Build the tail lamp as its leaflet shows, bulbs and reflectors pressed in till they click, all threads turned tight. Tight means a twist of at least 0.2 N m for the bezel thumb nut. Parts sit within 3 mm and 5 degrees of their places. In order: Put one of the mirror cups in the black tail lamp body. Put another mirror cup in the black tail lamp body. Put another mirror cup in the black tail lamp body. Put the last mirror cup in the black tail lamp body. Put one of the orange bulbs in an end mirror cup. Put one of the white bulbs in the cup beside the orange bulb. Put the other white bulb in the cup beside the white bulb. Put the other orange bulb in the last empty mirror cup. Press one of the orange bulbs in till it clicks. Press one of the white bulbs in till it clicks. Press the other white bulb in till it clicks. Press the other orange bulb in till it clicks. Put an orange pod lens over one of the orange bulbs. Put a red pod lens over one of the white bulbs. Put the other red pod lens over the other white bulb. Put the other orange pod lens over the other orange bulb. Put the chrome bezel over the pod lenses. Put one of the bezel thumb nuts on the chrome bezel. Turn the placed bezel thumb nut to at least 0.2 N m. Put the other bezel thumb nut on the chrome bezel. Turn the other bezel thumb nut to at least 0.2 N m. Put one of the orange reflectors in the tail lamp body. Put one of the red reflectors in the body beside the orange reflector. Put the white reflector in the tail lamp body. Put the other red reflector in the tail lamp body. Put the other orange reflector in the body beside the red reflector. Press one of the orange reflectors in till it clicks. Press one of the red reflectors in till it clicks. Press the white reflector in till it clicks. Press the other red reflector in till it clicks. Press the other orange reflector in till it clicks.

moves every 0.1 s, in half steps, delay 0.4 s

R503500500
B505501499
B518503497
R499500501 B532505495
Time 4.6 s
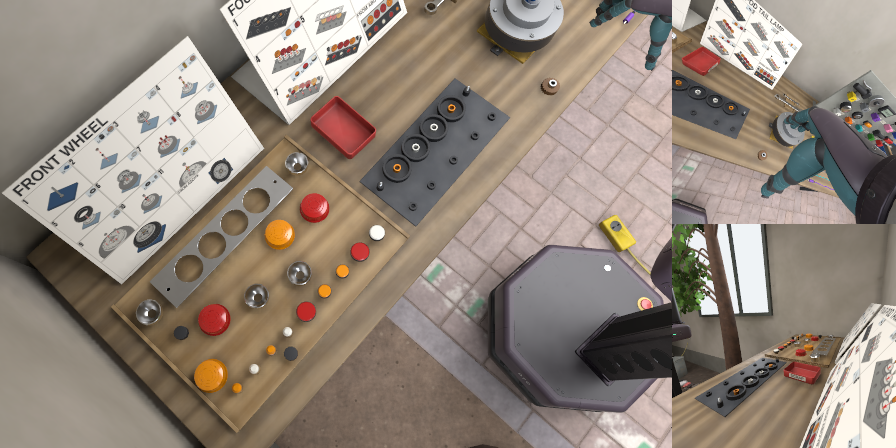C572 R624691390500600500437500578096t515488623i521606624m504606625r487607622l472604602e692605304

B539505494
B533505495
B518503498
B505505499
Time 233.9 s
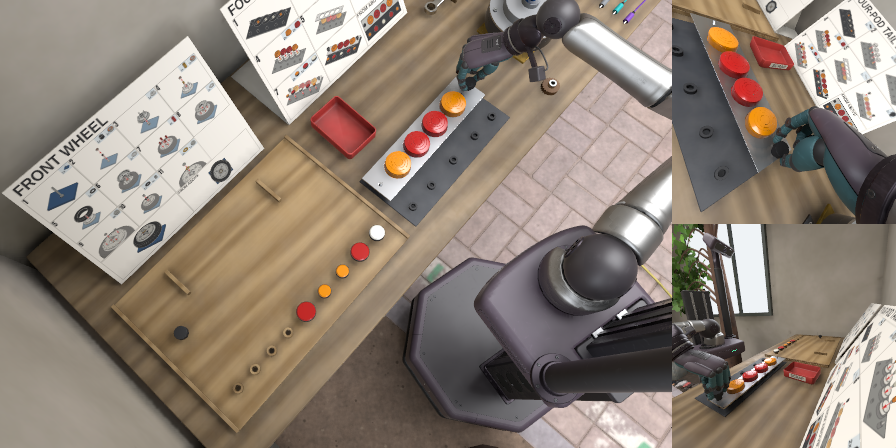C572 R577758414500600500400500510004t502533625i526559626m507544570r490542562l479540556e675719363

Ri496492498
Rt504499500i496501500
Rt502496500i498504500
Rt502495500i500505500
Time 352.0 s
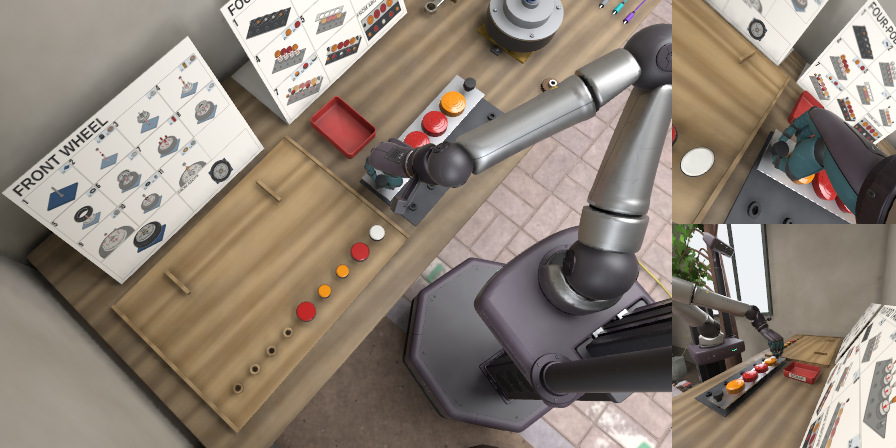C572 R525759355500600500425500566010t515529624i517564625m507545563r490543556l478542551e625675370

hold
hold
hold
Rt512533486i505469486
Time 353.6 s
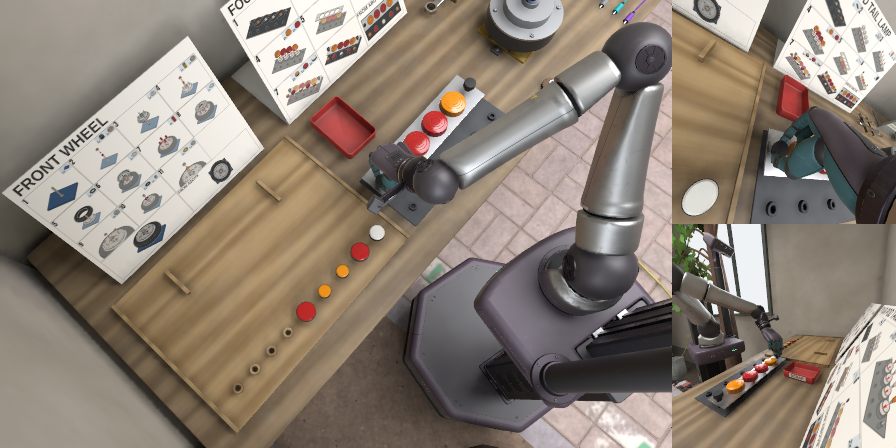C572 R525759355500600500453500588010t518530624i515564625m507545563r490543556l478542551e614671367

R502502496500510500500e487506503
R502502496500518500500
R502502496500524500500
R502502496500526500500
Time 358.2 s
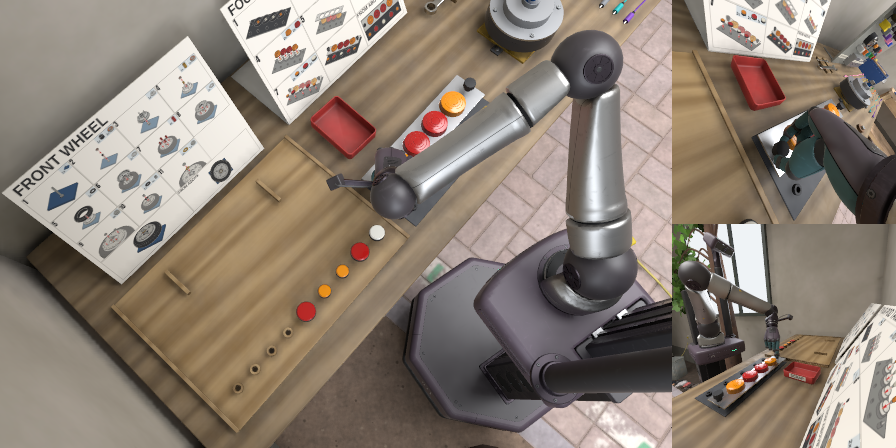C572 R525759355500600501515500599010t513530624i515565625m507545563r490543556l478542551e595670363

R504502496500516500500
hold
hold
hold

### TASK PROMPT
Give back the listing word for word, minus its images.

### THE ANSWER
Build the tail lamp as its leaflet shows, bulbs and reflectors pressed in till they click, all threads turned tight. Tight means a twist of at least 0.2 N m for the bezel thumb nut. Parts sit within 3 mm and 5 degrees of their places. In order: Put one of the mirror cups in the black tail lamp body. Put another mirror cup in the black tail lamp body. Put another mirror cup in the black tail lamp body. Put the last mirror cup in the black tail lamp body. Put one of the orange bulbs in an end mirror cup. Put one of the white bulbs in the cup beside the orange bulb. Put the other white bulb in the cup beside the white bulb. Put the other orange bulb in the last empty mirror cup. Press one of the orange bulbs in till it clicks. Press one of the white bulbs in till it clicks. Press the other white bulb in till it clicks. Press the other orange bulb in till it clicks. Put an orange pod lens over one of the orange bulbs. Put a red pod lens over one of the white bulbs. Put the other red pod lens over the other white bulb. Put the other orange pod lens over the other orange bulb. Put the chrome bezel over the pod lenses. Put one of the bezel thumb nuts on the chrome bezel. Turn the placed bezel thumb nut to at least 0.2 N m. Put the other bezel thumb nut on the chrome bezel. Turn the other bezel thumb nut to at least 0.2 N m. Put one of the orange reflectors in the tail lamp body. Put one of the red reflectors in the body beside the orange reflector. Put the white reflector in the tail lamp body. Put the other red reflector in the tail lamp body. Put the other orange reflector in the body beside the red reflector. Press one of the orange reflectors in till it clicks. Press one of the red reflectors in till it clicks. Press the white reflector in till it clicks. Press the other red reflector in till it clicks. Press the other orange reflector in till it clicks.

moves every 0.1 s, in half steps, delay 0.4 s

R503500500
B505501499
B518503497
R499500501 B532505495
Time 4.6 s
C572 R624691390500600500437500578096t515488623i521606624m504606625r487607622l472604602e692605304

B539505494
B533505495
B518503498
B505505499
Time 233.9 s
C572 R577758414500600500400500510004t502533625i526559626m507544570r490542562l479540556e675719363

Ri496492498
Rt504499500i496501500
Rt502496500i498504500
Rt502495500i500505500
Time 352.0 s
C572 R525759355500600500425500566010t515529624i517564625m507545563r490543556l478542551e625675370

hold
hold
hold
Rt512533486i505469486
Time 353.6 s
C572 R525759355500600500453500588010t518530624i515564625m507545563r490543556l478542551e614671367

R502502496500510500500e487506503
R502502496500518500500
R502502496500524500500
R502502496500526500500
Time 358.2 s
C572 R525759355500600501515500599010t513530624i515565625m507545563r490543556l478542551e595670363

R504502496500516500500
hold
hold
hold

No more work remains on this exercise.